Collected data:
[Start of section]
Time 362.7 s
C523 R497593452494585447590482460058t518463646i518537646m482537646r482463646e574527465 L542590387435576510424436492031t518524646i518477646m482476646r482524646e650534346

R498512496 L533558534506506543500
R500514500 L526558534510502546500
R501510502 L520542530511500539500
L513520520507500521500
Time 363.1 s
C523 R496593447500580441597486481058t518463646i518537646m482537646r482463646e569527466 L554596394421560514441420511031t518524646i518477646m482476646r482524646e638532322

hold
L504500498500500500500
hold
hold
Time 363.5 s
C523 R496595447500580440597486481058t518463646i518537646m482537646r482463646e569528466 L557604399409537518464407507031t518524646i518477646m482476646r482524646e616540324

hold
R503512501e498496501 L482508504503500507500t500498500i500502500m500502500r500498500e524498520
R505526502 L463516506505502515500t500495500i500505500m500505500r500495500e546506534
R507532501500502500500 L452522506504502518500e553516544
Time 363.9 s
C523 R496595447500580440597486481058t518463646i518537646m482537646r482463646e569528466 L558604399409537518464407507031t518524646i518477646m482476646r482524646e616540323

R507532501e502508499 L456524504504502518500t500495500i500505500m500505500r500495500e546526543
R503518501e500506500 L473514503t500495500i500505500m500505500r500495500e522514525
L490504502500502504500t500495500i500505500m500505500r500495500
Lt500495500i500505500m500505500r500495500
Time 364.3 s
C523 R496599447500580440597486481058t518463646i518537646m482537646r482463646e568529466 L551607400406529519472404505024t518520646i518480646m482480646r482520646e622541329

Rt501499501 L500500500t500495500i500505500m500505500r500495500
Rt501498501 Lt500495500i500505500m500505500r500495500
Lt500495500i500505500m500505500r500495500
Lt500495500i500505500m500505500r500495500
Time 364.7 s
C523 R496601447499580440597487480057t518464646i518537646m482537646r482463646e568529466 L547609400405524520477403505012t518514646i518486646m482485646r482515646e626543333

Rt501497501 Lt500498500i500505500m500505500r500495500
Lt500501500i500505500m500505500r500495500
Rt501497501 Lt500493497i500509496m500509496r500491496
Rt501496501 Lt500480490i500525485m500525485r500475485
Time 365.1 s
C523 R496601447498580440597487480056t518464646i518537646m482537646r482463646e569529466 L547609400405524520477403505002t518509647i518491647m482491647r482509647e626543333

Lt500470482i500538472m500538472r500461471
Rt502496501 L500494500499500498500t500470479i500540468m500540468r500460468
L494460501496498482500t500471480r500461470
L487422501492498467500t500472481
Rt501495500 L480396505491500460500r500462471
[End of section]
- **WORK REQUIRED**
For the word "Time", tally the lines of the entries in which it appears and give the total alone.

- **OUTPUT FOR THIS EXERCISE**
7